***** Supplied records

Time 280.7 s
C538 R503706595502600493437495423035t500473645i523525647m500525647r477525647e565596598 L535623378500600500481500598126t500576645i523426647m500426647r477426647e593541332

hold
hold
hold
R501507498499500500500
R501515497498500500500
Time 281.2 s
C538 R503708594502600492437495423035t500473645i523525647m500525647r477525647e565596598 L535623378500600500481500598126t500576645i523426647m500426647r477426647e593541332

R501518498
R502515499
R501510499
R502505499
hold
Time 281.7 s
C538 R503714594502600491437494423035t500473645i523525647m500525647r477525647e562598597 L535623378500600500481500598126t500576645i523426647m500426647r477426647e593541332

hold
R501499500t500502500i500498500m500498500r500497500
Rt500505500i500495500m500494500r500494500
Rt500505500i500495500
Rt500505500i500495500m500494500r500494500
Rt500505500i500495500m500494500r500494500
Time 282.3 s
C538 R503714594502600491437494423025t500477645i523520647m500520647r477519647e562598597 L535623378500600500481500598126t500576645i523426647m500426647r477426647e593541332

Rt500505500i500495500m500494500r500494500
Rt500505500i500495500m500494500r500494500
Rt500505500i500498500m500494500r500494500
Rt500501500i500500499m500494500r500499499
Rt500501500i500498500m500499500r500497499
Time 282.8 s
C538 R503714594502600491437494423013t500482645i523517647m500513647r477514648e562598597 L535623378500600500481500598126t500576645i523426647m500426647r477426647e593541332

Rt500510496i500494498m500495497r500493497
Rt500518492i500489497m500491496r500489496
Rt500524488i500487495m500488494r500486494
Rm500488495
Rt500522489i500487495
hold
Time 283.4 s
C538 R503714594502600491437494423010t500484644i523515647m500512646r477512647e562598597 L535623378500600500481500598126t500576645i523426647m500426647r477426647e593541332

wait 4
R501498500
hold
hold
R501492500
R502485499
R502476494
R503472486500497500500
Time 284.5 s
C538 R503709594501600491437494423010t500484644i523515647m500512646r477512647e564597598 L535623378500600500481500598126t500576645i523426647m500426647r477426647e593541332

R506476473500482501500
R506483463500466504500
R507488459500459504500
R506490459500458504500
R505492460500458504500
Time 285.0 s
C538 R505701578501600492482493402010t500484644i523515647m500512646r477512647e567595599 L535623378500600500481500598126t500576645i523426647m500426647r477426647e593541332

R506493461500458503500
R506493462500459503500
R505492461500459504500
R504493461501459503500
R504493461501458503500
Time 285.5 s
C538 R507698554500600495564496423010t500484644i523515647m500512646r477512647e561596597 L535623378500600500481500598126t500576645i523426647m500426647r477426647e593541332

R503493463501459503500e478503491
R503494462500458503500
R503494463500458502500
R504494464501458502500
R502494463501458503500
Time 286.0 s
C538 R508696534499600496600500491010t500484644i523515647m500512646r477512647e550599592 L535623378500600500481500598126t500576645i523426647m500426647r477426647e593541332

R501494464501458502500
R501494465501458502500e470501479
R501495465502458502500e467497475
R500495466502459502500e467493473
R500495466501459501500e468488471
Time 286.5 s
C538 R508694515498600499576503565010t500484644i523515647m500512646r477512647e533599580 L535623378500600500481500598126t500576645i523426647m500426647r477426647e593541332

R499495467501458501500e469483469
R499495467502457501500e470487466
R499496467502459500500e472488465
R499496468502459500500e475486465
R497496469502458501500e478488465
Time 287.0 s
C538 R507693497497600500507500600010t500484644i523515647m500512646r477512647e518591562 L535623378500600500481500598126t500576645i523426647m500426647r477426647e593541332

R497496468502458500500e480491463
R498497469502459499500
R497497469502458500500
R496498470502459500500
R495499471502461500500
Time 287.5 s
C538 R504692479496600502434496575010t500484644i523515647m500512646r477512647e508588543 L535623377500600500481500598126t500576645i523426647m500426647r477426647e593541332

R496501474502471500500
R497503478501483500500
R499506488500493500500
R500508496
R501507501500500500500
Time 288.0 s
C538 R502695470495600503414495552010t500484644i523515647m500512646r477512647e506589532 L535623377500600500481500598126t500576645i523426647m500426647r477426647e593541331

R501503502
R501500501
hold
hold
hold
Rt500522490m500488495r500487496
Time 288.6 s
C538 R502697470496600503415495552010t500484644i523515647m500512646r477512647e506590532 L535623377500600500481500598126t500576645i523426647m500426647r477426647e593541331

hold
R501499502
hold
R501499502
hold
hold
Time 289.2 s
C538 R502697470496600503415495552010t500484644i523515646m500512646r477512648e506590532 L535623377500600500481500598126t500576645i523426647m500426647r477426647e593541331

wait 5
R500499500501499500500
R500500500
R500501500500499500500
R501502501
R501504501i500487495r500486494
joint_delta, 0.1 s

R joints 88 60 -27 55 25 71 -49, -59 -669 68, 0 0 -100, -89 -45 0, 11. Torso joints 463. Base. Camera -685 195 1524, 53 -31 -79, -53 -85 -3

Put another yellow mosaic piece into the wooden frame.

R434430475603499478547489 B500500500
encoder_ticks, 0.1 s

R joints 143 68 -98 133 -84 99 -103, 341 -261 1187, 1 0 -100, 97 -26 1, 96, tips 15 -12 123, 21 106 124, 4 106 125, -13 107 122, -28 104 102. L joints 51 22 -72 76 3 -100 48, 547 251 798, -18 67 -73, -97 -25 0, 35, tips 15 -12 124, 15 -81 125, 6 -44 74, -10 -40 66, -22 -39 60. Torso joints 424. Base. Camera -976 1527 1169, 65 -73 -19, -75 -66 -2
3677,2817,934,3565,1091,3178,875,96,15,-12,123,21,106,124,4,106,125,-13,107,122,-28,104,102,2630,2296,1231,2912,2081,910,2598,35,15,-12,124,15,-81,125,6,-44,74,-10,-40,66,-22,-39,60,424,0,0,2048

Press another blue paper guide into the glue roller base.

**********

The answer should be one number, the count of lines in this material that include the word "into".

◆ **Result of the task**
2